Surtout parce que les différents personnages qui rejoindront l’équipage de l’Edens Zero, et que nous pourrons ajouter à l’équipe, sont assez diversifiés, même dans le gameplay. Le joueur peut échanger le personnage qu’il contrôle avec un autre membre du groupe à tout moment, en appuyant simplement sur la direction attribuée à la croix directionnelle. Ainsi, Shiki est le personnage le plus "bourrin" de l’équipe, un expert du combat au corps à corps avec une bonne variété d’attaques de zone, tandis que Rebecca est particulièrement douée pour frapper à distance grâce à ses pistolets, Weisz dispose d’un véritable arsenal de tourelles et d’armes à feu pour maîtriser les ennemis de toutes les manières possibles, Witch Regret peut infliger des états anormaux aux cibles, et ainsi de suite.

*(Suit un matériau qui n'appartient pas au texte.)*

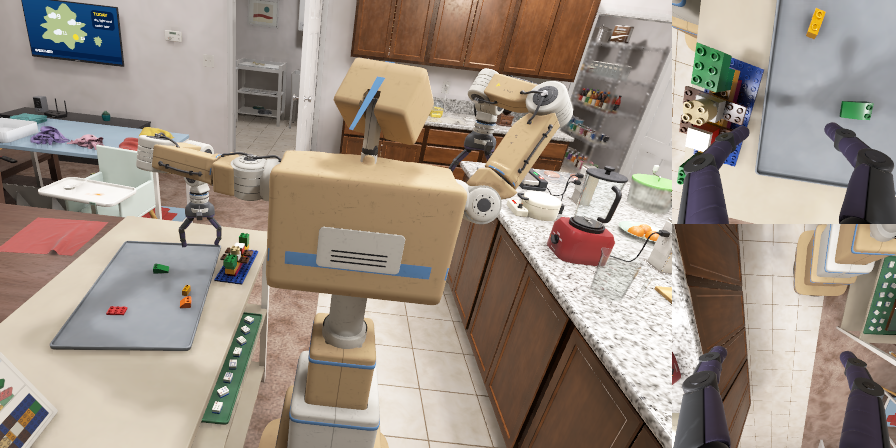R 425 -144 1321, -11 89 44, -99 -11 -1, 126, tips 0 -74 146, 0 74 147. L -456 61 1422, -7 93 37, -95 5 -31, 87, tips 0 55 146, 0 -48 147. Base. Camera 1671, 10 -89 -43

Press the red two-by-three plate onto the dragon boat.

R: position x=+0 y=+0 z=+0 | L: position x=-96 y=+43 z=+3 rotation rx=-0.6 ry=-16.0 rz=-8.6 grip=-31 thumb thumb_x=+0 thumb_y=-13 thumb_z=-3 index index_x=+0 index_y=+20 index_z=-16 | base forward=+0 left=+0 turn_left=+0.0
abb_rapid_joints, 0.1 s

Un Système de Combat Innovant
Le système de combat peut sembler assez confus au début, et rappeler les musou en raison du grand nombre d’ennemis qui apparaissent à chaque fois autour du personnage que nous contrôlons, mais il est plus raffiné qu’il n’y paraît : une fois que l’on a appris les différentes mécaniques de jeu, qui se débloquent progressivement au fur et à mesure de l’histoire et des personnages, il est possible de croiser les spécialités de nos combattants en passant de l’un à l’autre au moment opportun. Les boss, qui au début ressemblent à d’énormes éponges avec des tonnes de points de vie qui infligent des dégâts catastrophiques, deviennent beaucoup plus accessibles une fois que l’on a compris comment abuser de l’échange pendant les combats.
Même si le système de combat à la Tales of ou Star Ocean peut sembler ouvertement action, il faut tout de même prendre en considération certains aspects beaucoup plus JDR comme l’équipement interchangeable (qui, comme mentionné précédemment, modifie également l’apparence des personnages) et en particulier les Larmes, qui confèrent des bonus spécifiques, des résistances et tout le tralala. L’amélioration de l’Ether Gear est plutôt un écran dans lequel nous pouvons distribuer les points gagnés à chaque nouveau niveau dans des arbres de compétences individuels : chaque nœud représente un bonus statistique ou une compétence toute neuve à utiliser au combat. Par exemple, nous pouvons allonger le combo de base ou améliorer les attaques spéciales avec des effets secondaires, renforcer les techniques finales et débloquer différentes alternatives aux différents coups.
Étant donné que chaque arbre de compétences se ramifie dans des directions différentes et des spécialisations spécifiques, pour ainsi dire, il faut choisir avec soin comment distribuer les premiers points, car ce qui devient une véritable "build" finit par changer notre approche des combats. Sur le papier, le gameplay offre une profondeur considérable ; dans la pratique, cependant, les commandes rigides empêchent de réagir à temps aux attaques des ennemis qui se ressemblent trop dans leurs actions et leurs comportements, offrant une contrepartie insatisfaisante à nos choix stratégiques.
En définitive, Edens Zero est un jeu qui met vraiment en colère. Bandai Namco avait un potentiel incroyable pour faire quelque chose d’inhabituel, satisfaire différentes philosophies de jeu en faisant des compromis intelligents, offrir un système de combat valable et diversifié grâce à des dynamiques JDR réussies. Au lieu de cela, nous nous retrouvons avec un plat cuisiné à moitié, servi avec désinvolture à une table sans couverts. Quel dommage.